Господин Пруст - [109]

Шрифт
Интервал

Но с того дня, когда болезнь в этом несчастном изнуренном теле стала резко ухудшаться, я уже не смыкала глаз. Мне говорили, что я семь недель не ложилась в постель, но сама этого ничего не помнила: он страдал, и меня обуревало только одно чувство — сделать все, что хотя бы немного облегчило его мучения.

Он уже совсем не спал. Если его не сотрясали приступы кашля или астмы, г-н Пруст работал, преследуемый страхом задержать корректуры «Пленницы» для «Нового Французского Обозрения». Он постоянно звонил, просил то горячую «бу­тылку», то рубашку или еще что-нибудь — книгу, тетрадь, листки для подклейки, и я сновала взад-вперед. А потом надо было звонить доктору Бизу и профессору Роберу Прусту (как брату, а не врачу); приходилось бегать по лестнице то вверх, то вниз. Я согревала молоко и готовила кофе. Ему хотелось компота, и нельзя было заставлять его ждать ни минуты. Потом он просил холодного пива, и я посылала Одилона. Но что значила моя усталость рядом с его страданиями?

Эти последние недели были как длинный туннель без дня и ночи — лишь один полумрак со слабым светом зеленой лампы, среди которого уже столь явственно проступали все черты неизбежного конца.

Вокруг всего этого насочиняли множество басен и просто глупостей, припи­сывая мне искаженные или вовсе не произносившиеся слова.
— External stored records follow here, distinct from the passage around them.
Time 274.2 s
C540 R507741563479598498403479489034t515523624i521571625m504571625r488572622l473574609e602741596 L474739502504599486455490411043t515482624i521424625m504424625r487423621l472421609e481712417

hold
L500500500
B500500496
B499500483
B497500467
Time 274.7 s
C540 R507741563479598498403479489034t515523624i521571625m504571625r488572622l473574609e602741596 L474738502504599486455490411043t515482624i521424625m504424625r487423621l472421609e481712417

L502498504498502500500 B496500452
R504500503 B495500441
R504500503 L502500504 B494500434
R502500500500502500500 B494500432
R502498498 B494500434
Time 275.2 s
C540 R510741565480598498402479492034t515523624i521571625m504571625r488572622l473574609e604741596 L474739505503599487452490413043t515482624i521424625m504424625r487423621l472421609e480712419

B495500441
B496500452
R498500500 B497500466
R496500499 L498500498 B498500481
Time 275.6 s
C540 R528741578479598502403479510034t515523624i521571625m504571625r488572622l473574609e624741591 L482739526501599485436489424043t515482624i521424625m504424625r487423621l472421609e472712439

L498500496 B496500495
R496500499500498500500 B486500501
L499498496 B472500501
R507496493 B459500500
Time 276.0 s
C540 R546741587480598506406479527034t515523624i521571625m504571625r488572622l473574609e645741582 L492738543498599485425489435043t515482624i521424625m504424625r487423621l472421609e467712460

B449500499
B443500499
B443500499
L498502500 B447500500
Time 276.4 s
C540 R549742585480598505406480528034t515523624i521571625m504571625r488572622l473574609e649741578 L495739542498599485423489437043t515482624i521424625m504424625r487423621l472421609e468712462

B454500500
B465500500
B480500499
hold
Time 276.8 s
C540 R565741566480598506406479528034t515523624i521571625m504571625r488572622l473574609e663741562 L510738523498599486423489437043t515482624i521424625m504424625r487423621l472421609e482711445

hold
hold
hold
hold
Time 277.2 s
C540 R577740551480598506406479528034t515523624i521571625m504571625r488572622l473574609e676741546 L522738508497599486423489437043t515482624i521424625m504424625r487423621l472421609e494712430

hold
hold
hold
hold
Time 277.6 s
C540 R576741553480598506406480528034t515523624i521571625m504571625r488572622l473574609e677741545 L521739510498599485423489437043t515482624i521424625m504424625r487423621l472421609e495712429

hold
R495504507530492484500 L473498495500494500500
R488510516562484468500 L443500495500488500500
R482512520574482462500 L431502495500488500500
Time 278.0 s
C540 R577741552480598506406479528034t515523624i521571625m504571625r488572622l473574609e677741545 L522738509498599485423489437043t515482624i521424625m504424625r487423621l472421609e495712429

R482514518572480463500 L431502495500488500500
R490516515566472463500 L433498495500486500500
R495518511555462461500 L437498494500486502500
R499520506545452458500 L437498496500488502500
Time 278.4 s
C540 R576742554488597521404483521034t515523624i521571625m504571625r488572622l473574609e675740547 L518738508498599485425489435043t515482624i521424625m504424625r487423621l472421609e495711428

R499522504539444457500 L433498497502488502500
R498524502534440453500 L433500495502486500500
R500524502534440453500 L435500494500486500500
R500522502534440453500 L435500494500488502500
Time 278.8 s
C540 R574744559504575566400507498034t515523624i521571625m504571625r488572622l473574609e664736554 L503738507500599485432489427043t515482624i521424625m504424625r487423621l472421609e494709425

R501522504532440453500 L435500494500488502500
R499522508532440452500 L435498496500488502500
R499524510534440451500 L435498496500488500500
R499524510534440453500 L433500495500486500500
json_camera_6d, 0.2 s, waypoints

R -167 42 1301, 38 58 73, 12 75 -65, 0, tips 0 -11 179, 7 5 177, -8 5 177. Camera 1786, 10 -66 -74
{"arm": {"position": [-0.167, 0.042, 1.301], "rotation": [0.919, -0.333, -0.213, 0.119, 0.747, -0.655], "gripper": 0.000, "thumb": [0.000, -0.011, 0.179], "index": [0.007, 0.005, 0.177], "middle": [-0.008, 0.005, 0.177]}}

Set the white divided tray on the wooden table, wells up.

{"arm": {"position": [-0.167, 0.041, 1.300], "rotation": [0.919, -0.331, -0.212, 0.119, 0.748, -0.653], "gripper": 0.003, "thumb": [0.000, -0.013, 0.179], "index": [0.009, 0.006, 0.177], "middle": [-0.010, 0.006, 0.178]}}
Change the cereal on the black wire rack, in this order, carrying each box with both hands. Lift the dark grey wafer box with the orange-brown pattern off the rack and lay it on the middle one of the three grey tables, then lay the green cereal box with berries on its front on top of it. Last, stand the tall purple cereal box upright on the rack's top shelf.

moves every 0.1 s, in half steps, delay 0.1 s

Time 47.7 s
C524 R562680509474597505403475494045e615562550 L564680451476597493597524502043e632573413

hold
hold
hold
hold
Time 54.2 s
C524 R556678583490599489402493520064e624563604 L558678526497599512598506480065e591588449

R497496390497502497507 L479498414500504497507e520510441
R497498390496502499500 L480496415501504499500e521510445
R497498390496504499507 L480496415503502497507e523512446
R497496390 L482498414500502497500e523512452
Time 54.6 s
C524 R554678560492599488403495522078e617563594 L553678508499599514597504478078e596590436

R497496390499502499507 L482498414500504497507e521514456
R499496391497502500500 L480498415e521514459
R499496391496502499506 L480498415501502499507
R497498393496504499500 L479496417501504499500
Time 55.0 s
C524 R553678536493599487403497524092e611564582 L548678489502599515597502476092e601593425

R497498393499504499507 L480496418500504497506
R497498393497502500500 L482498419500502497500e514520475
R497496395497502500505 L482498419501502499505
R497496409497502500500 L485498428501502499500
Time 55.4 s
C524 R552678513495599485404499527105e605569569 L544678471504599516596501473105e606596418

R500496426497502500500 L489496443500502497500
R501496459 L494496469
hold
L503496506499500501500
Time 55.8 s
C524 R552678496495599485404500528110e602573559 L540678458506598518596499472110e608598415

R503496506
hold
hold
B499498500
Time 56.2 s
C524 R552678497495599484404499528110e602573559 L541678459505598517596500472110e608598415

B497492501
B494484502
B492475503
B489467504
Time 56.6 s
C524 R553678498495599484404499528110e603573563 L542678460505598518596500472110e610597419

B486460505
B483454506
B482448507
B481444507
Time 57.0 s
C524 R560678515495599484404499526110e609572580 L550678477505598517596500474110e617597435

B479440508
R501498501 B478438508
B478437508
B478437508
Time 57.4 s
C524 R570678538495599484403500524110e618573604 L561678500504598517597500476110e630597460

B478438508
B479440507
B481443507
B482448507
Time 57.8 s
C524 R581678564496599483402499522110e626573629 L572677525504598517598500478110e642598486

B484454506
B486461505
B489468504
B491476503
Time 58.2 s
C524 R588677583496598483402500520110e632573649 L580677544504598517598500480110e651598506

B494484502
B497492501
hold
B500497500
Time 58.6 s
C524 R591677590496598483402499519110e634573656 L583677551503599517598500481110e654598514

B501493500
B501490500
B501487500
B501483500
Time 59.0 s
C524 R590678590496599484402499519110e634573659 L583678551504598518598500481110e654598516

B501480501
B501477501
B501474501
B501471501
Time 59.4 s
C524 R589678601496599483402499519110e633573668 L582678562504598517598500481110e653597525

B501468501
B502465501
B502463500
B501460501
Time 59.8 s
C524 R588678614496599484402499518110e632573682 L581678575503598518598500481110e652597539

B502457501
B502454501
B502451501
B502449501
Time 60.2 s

До сих пор я еще ничего не говорила обо всех этих делах, ведь г-н Пруст, как и при жизни, видел меня, знал мои истинные мысли и не сомневался в том, что я не предам его.

Но сегодня, уже на пороге иного мира, одна мысль об остающихся сомнениях и неправде для меня непереносима и я должна раз и навсегда подтвердить: то, что на­писано на последующих страницах, — доподлинная истина, которую я многократно перепроверяла, чтобы убедиться в ее абсолютном соответствии действительно быв­шему. Это даже не свидетельство, это мое завещание.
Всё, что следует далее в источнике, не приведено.